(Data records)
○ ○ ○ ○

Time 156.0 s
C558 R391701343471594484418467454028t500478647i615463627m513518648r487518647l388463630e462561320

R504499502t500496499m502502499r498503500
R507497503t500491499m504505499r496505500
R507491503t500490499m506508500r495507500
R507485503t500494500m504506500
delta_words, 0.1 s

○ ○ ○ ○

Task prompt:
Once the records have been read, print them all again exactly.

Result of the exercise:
Time 156.0 s
C558 R391701343471594484418467454028t500478647i615463627m513518648r487518647l388463630e462561320

R504499502t500496499m502502499r498503500
R507497503t500491499m504505499r496505500
R507491503t500490499m506508500r495507500
R507485503t500494500m504506500
delta_words, 0.1 s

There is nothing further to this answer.